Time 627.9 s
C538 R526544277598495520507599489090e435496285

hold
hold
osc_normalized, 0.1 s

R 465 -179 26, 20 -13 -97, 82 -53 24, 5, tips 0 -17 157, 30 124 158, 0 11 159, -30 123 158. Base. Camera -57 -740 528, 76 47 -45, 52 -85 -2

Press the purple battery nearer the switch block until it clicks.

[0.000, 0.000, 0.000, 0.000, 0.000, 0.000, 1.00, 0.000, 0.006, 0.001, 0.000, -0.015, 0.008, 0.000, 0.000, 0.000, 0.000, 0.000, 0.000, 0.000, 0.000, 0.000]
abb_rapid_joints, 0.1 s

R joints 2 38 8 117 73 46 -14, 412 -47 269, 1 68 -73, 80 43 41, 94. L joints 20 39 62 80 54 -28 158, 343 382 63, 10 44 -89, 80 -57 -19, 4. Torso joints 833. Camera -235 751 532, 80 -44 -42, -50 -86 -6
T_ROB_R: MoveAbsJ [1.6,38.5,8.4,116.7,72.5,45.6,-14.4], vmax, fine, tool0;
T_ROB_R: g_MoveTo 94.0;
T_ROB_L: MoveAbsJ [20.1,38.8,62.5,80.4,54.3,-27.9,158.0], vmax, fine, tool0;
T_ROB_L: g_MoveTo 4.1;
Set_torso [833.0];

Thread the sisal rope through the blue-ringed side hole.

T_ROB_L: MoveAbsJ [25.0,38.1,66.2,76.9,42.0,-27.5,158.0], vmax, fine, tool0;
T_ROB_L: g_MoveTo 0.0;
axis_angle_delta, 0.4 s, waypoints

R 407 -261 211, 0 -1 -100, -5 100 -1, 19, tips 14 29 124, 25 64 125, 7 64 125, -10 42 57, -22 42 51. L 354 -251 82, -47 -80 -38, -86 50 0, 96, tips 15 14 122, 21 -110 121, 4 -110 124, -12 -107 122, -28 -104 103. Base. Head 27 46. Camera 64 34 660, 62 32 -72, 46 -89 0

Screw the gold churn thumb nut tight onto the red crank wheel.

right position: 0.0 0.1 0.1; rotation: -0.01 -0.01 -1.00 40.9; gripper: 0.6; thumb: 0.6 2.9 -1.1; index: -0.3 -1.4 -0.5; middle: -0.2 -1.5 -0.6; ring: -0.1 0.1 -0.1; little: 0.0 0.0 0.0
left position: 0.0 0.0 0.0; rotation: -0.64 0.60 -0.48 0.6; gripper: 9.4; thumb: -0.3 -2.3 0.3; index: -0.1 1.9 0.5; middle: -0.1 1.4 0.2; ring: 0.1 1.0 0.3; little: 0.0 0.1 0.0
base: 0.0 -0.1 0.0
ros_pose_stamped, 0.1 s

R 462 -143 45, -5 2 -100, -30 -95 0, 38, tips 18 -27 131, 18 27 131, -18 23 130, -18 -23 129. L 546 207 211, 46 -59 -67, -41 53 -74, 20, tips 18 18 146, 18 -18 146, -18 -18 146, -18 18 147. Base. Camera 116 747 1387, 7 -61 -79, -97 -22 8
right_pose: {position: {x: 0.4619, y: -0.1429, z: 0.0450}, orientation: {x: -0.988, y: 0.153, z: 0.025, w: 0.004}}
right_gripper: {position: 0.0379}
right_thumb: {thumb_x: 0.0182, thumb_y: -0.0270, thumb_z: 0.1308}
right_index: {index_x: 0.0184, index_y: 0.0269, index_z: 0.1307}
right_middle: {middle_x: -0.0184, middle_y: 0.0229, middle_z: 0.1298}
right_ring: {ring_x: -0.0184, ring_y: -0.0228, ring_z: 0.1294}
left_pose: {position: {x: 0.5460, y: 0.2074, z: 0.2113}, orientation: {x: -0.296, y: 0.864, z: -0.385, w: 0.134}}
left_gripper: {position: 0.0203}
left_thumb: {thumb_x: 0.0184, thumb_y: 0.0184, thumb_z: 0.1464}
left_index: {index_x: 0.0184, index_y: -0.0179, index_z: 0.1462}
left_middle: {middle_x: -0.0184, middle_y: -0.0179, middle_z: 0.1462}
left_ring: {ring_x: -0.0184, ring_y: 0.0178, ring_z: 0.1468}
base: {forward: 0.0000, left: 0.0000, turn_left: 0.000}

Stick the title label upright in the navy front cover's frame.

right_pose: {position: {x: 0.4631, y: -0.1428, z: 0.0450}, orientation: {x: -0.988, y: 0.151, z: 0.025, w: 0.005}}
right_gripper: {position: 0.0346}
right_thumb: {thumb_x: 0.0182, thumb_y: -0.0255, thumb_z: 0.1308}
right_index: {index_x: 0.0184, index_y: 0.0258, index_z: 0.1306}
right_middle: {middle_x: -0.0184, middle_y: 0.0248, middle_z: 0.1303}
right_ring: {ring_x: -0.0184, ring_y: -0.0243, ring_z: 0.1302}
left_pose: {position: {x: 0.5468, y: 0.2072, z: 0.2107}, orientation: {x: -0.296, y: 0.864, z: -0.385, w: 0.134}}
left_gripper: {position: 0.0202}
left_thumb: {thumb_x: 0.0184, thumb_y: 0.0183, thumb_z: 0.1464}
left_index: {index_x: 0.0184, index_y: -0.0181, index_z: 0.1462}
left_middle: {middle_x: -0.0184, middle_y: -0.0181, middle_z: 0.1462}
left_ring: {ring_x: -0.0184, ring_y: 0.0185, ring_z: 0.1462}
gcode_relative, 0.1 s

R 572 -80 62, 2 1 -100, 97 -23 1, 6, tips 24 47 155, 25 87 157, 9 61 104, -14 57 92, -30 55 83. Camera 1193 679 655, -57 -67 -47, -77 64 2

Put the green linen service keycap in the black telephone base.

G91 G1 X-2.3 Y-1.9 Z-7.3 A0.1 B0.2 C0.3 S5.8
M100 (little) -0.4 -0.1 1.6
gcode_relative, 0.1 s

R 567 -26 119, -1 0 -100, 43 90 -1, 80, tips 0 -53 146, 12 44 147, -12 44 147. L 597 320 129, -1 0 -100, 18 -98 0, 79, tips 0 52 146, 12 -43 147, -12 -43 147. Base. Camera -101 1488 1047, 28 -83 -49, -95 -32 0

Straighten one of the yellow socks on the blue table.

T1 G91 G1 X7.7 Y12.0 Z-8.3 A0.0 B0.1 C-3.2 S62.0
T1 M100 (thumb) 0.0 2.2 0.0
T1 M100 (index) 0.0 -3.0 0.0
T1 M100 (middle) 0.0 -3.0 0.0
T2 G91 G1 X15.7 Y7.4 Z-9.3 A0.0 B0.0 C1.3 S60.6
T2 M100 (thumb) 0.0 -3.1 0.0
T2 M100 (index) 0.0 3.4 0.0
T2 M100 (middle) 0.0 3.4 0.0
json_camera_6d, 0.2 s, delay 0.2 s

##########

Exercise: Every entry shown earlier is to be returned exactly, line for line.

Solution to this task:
Time 627.9 s
C538 R526544277598495520507599489090e435496285

hold
hold
osc_normalized, 0.1 s

R 465 -179 26, 20 -13 -97, 82 -53 24, 5, tips 0 -17 157, 30 124 158, 0 11 159, -30 123 158. Base. Camera -57 -740 528, 76 47 -45, 52 -85 -2

Press the purple battery nearer the switch block until it clicks.

[0.000, 0.000, 0.000, 0.000, 0.000, 0.000, 1.00, 0.000, 0.006, 0.001, 0.000, -0.015, 0.008, 0.000, 0.000, 0.000, 0.000, 0.000, 0.000, 0.000, 0.000, 0.000]
abb_rapid_joints, 0.1 s

R joints 2 38 8 117 73 46 -14, 412 -47 269, 1 68 -73, 80 43 41, 94. L joints 20 39 62 80 54 -28 158, 343 382 63, 10 44 -89, 80 -57 -19, 4. Torso joints 833. Camera -235 751 532, 80 -44 -42, -50 -86 -6
T_ROB_R: MoveAbsJ [1.6,38.5,8.4,116.7,72.5,45.6,-14.4], vmax, fine, tool0;
T_ROB_R: g_MoveTo 94.0;
T_ROB_L: MoveAbsJ [20.1,38.8,62.5,80.4,54.3,-27.9,158.0], vmax, fine, tool0;
T_ROB_L: g_MoveTo 4.1;
Set_torso [833.0];

Thread the sisal rope through the blue-ringed side hole.

T_ROB_L: MoveAbsJ [25.0,38.1,66.2,76.9,42.0,-27.5,158.0], vmax, fine, tool0;
T_ROB_L: g_MoveTo 0.0;
axis_angle_delta, 0.4 s, waypoints

R 407 -261 211, 0 -1 -100, -5 100 -1, 19, tips 14 29 124, 25 64 125, 7 64 125, -10 42 57, -22 42 51. L 354 -251 82, -47 -80 -38, -86 50 0, 96, tips 15 14 122, 21 -110 121, 4 -110 124, -12 -107 122, -28 -104 103. Base. Head 27 46. Camera 64 34 660, 62 32 -72, 46 -89 0

Screw the gold churn thumb nut tight onto the red crank wheel.

right position: 0.0 0.1 0.1; rotation: -0.01 -0.01 -1.00 40.9; gripper: 0.6; thumb: 0.6 2.9 -1.1; index: -0.3 -1.4 -0.5; middle: -0.2 -1.5 -0.6; ring: -0.1 0.1 -0.1; little: 0.0 0.0 0.0
left position: 0.0 0.0 0.0; rotation: -0.64 0.60 -0.48 0.6; gripper: 9.4; thumb: -0.3 -2.3 0.3; index: -0.1 1.9 0.5; middle: -0.1 1.4 0.2; ring: 0.1 1.0 0.3; little: 0.0 0.1 0.0
base: 0.0 -0.1 0.0
ros_pose_stamped, 0.1 s

R 462 -143 45, -5 2 -100, -30 -95 0, 38, tips 18 -27 131, 18 27 131, -18 23 130, -18 -23 129. L 546 207 211, 46 -59 -67, -41 53 -74, 20, tips 18 18 146, 18 -18 146, -18 -18 146, -18 18 147. Base. Camera 116 747 1387, 7 -61 -79, -97 -22 8
right_pose: {position: {x: 0.4619, y: -0.1429, z: 0.0450}, orientation: {x: -0.988, y: 0.153, z: 0.025, w: 0.004}}
right_gripper: {position: 0.0379}
right_thumb: {thumb_x: 0.0182, thumb_y: -0.0270, thumb_z: 0.1308}
right_index: {index_x: 0.0184, index_y: 0.0269, index_z: 0.1307}
right_middle: {middle_x: -0.0184, middle_y: 0.0229, middle_z: 0.1298}
right_ring: {ring_x: -0.0184, ring_y: -0.0228, ring_z: 0.1294}
left_pose: {position: {x: 0.5460, y: 0.2074, z: 0.2113}, orientation: {x: -0.296, y: 0.864, z: -0.385, w: 0.134}}
left_gripper: {position: 0.0203}
left_thumb: {thumb_x: 0.0184, thumb_y: 0.0184, thumb_z: 0.1464}
left_index: {index_x: 0.0184, index_y: -0.0179, index_z: 0.1462}
left_middle: {middle_x: -0.0184, middle_y: -0.0179, middle_z: 0.1462}
left_ring: {ring_x: -0.0184, ring_y: 0.0178, ring_z: 0.1468}
base: {forward: 0.0000, left: 0.0000, turn_left: 0.000}

Stick the title label upright in the navy front cover's frame.

right_pose: {position: {x: 0.4631, y: -0.1428, z: 0.0450}, orientation: {x: -0.988, y: 0.151, z: 0.025, w: 0.005}}
right_gripper: {position: 0.0346}
right_thumb: {thumb_x: 0.0182, thumb_y: -0.0255, thumb_z: 0.1308}
right_index: {index_x: 0.0184, index_y: 0.0258, index_z: 0.1306}
right_middle: {middle_x: -0.0184, middle_y: 0.0248, middle_z: 0.1303}
right_ring: {ring_x: -0.0184, ring_y: -0.0243, ring_z: 0.1302}
left_pose: {position: {x: 0.5468, y: 0.2072, z: 0.2107}, orientation: {x: -0.296, y: 0.864, z: -0.385, w: 0.134}}
left_gripper: {position: 0.0202}
left_thumb: {thumb_x: 0.0184, thumb_y: 0.0183, thumb_z: 0.1464}
left_index: {index_x: 0.0184, index_y: -0.0181, index_z: 0.1462}
left_middle: {middle_x: -0.0184, middle_y: -0.0181, middle_z: 0.1462}
left_ring: {ring_x: -0.0184, ring_y: 0.0185, ring_z: 0.1462}
gcode_relative, 0.1 s

R 572 -80 62, 2 1 -100, 97 -23 1, 6, tips 24 47 155, 25 87 157, 9 61 104, -14 57 92, -30 55 83. Camera 1193 679 655, -57 -67 -47, -77 64 2

Put the green linen service keycap in the black telephone base.

G91 G1 X-2.3 Y-1.9 Z-7.3 A0.1 B0.2 C0.3 S5.8
M100 (little) -0.4 -0.1 1.6
gcode_relative, 0.1 s

R 567 -26 119, -1 0 -100, 43 90 -1, 80, tips 0 -53 146, 12 44 147, -12 44 147. L 597 320 129, -1 0 -100, 18 -98 0, 79, tips 0 52 146, 12 -43 147, -12 -43 147. Base. Camera -101 1488 1047, 28 -83 -49, -95 -32 0

Straighten one of the yellow socks on the blue table.

T1 G91 G1 X7.7 Y12.0 Z-8.3 A0.0 B0.1 C-3.2 S62.0
T1 M100 (thumb) 0.0 2.2 0.0
T1 M100 (index) 0.0 -3.0 0.0
T1 M100 (middle) 0.0 -3.0 0.0
T2 G91 G1 X15.7 Y7.4 Z-9.3 A0.0 B0.0 C1.3 S60.6
T2 M100 (thumb) 0.0 -3.1 0.0
T2 M100 (index) 0.0 3.4 0.0
T2 M100 (middle) 0.0 3.4 0.0
json_camera_6d, 0.2 s, delay 0.2 s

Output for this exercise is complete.